Photo: Absolute You
Thailand boutique fitness brand Absolute You recently opened its flagship studio in Orchard (Peranakan Place to be exact), offering reformer pilates, rhythm cycling and yoga. While we’ll always be fans of spin and yoga, what caught our eye was its pilates reformer classes. The 20 machines enhance the pilates experience by leveling up resistance, allowing users to target specific areas such as the abdomen, arms, butt, and thighs. As if performing planks was not tough enough on its own, try doing it on the reformer.
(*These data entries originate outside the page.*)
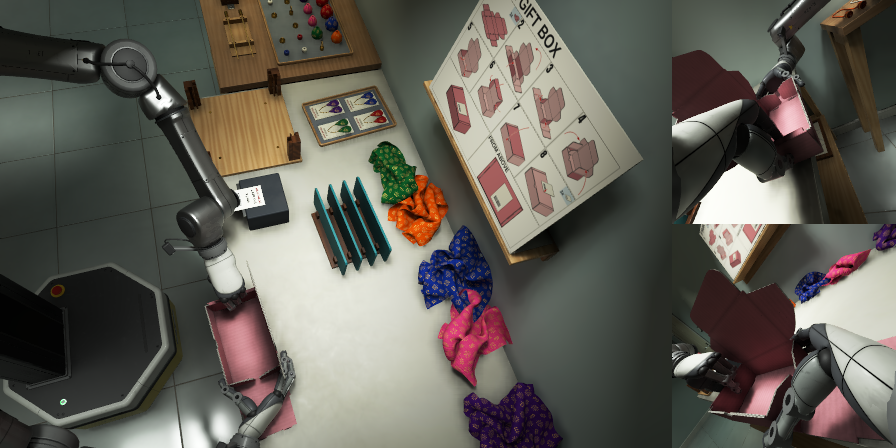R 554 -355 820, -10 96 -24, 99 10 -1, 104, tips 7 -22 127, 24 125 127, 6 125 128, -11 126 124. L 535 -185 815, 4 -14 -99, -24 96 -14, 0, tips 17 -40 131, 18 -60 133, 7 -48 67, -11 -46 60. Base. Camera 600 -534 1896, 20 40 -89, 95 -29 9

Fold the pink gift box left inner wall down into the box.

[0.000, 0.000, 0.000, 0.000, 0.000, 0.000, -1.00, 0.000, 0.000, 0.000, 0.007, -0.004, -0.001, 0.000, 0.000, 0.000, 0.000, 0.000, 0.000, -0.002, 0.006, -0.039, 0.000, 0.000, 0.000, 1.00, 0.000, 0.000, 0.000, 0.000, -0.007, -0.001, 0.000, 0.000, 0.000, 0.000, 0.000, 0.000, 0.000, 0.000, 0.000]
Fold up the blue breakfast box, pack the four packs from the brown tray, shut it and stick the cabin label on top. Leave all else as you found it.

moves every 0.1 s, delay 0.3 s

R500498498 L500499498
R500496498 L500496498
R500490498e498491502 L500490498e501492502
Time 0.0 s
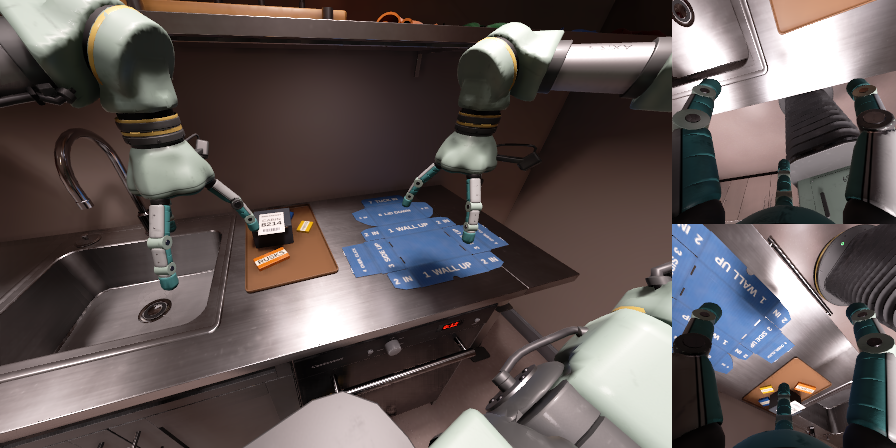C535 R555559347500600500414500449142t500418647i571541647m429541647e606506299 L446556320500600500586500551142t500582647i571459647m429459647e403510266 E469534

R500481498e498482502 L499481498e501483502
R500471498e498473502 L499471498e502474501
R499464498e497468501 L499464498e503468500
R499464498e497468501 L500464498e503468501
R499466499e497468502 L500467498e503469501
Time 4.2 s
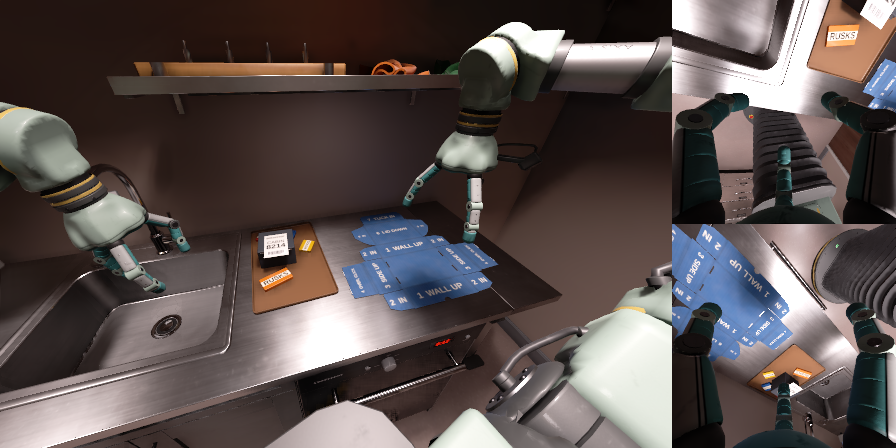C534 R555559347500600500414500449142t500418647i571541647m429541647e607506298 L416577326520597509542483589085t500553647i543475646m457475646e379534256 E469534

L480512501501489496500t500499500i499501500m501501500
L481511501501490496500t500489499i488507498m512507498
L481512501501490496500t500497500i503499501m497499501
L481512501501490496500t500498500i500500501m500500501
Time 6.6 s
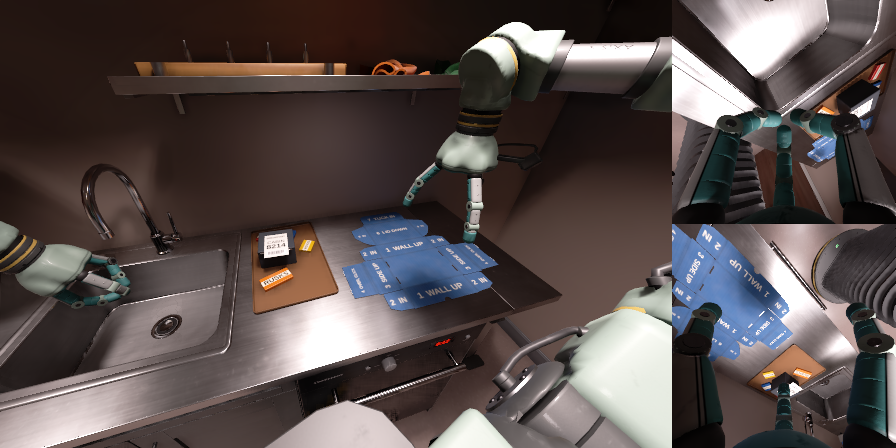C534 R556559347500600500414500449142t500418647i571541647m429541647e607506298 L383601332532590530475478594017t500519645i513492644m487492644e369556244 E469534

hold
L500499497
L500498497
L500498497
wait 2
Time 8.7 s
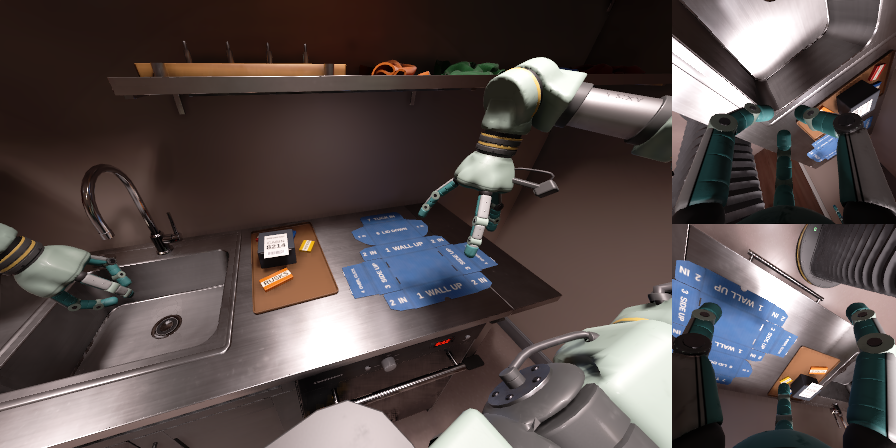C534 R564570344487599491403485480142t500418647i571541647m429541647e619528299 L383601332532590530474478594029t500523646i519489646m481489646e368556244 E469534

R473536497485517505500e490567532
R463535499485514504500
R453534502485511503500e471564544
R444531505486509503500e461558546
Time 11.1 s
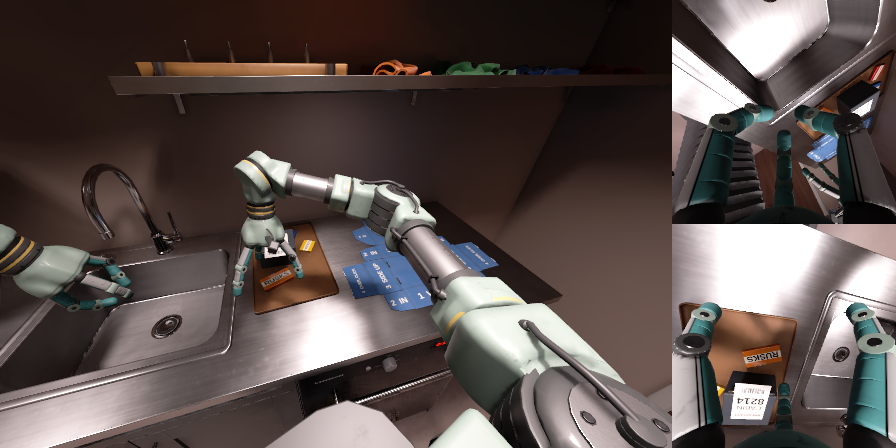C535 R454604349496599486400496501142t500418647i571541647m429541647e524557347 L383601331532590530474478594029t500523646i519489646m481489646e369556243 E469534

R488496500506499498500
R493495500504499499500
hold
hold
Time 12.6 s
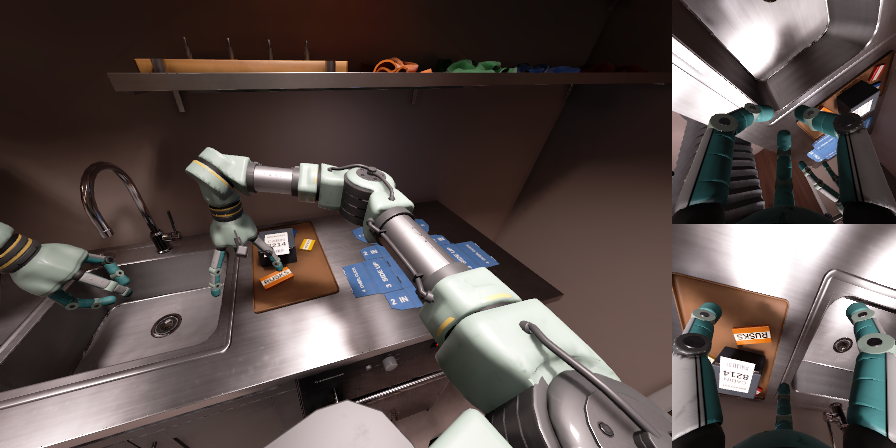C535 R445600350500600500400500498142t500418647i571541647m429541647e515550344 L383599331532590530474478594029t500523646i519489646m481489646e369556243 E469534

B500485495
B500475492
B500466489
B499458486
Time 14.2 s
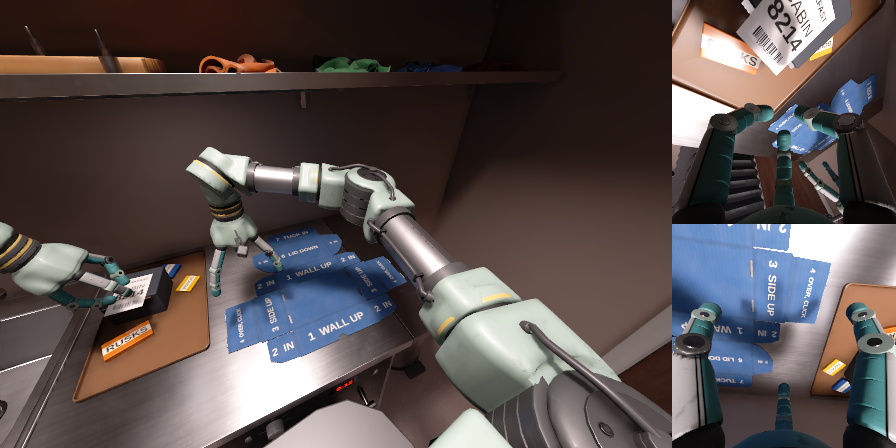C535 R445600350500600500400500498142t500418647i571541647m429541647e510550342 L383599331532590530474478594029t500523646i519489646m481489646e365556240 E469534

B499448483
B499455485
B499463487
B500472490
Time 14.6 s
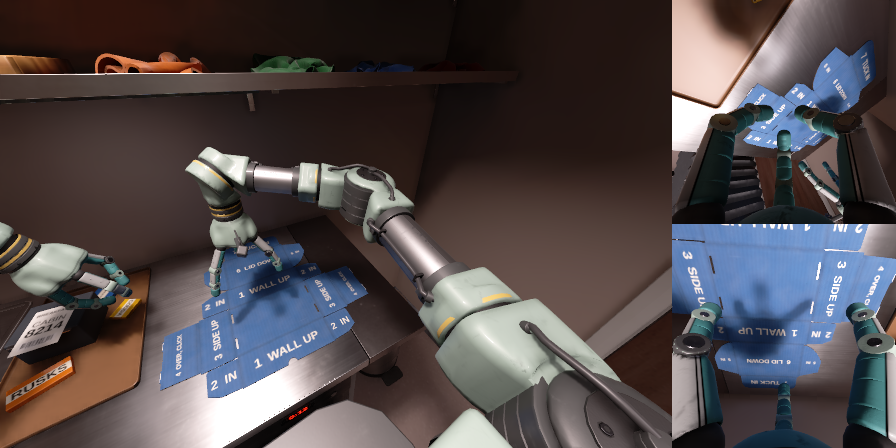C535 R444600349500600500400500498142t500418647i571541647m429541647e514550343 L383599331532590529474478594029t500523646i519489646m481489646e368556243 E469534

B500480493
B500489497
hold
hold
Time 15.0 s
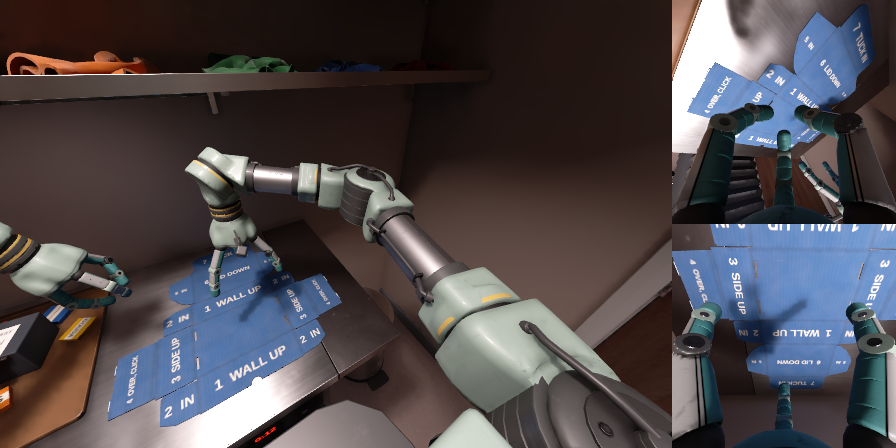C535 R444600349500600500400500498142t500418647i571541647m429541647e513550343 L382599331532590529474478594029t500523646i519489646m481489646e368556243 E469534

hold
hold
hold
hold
Of course, the results are well worth the effort.
In time with newcomers Absolute You and wellness hub Core Collective opening doors (both have the machines), we speak to Claudel Kuek, founder and CEO of Powermoves Pilates in the Park to find out what reformer exercises you can do to tone up and grow stronger faster than when practicing pilates on the mat. Safety first: If you’re new to the reformer, be sure to have a qualified instructor guide you through manoeuvring those straps, springs and pulleys.
The fitness goal is to do these moves on the pilates reformer three or four times a week in any order – and without resting in between. Remember to do these exercises slowly and in a controlled manner.
1. Work your abdominals with “the hundred”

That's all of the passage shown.